The following chapters (‘Founding and Development of the Health Office, Control of Arrivals in Dubrovnik’ and ‘The Disastrous Plague Epidemic of 1526–27’) form the main part of the book, in which the authors have described and analysed the foundation and functions of Dubrovnik’s Health Office. The primary source of information for these chapters – besides the acts of the Dubrovnik authorities – was the Libro deli Signori Chazamorbi, a unique source consisting of lists of arrivals in Dubrovnik and the anti-plague activities of Dubrovnik’s health officials in the period between 1501 and 1530. Namely, according to contemporary laws and orders, during the epidemics state health officials were empowered to prosecute anyone who would not obey strict anti-epidemic regulations. The authors systematically follow and analyse all available sources comparing Dubrovnik cases with the situation in other contemporary northern Italian cities. This analysis has demonstrated that the Dubrovnik authorities and the Health Office were ahead their time regarding the execution and efficiency of the anti-plague measures.
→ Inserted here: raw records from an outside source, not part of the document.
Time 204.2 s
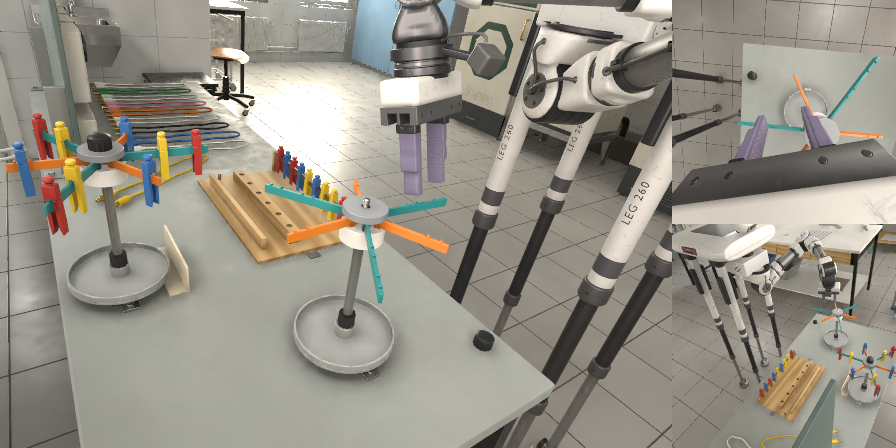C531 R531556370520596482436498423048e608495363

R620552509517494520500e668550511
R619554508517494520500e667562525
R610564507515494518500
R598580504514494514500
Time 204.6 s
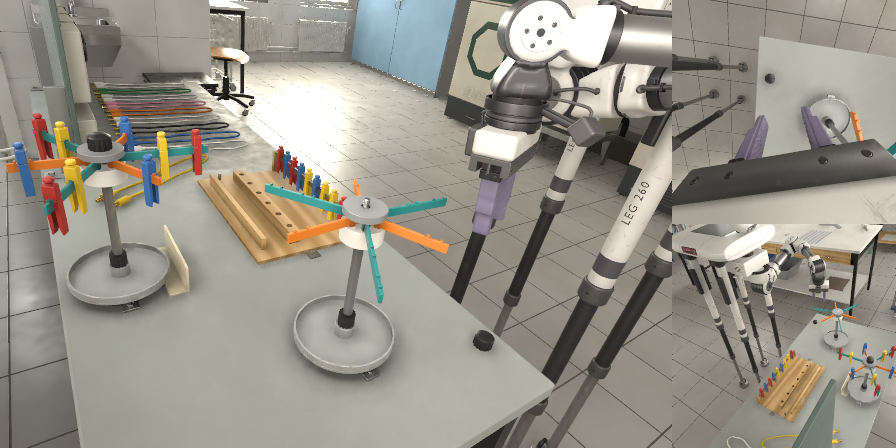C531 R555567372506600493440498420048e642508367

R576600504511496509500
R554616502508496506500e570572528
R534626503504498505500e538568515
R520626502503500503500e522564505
This can be additionally proven by the fact that the major plague epidemics which devastated Italy in the 1570s and 1630s somehow omitted Dubrovnik (181–2), and this was undoubtedly result of the efficient work of the Health Office.
In the closing three chapters (‘Plague Survivors as Plague Workers’, ‘The Health Officials and the Patricians’, and ‘Concealing Symptoms of Plague, Importing Suspicious Goods and Other Offences’) the authors try to reveal the consequences and effects of anti-plague measures to Dubrovnik’s economy, social development and daily life in general (though these topics are partly explored in the previous chapters, too). At the end of this volume the reader can find rather interesting Appendices consisting of three parts.
Though this book is an extended version of a book published in Croatian in 2007 by the Croatian Academy of Sciences and Arts, and written only by Zlata Blažina Tomić, it is a great deal more than an elaborated translation of the Croatian version. Namely, in this English edition the authors have examined the topic of an anti-plague legislative and public health organization in a more comprehensive way, showing to what extent plague epidemics and the struggle against them have determined the economic and social development of pre-modern Dubrovnik, which – because of its unique geographic and political position – became a forebear and innovator in the history of medical practice and public health organization in the pre-modern West.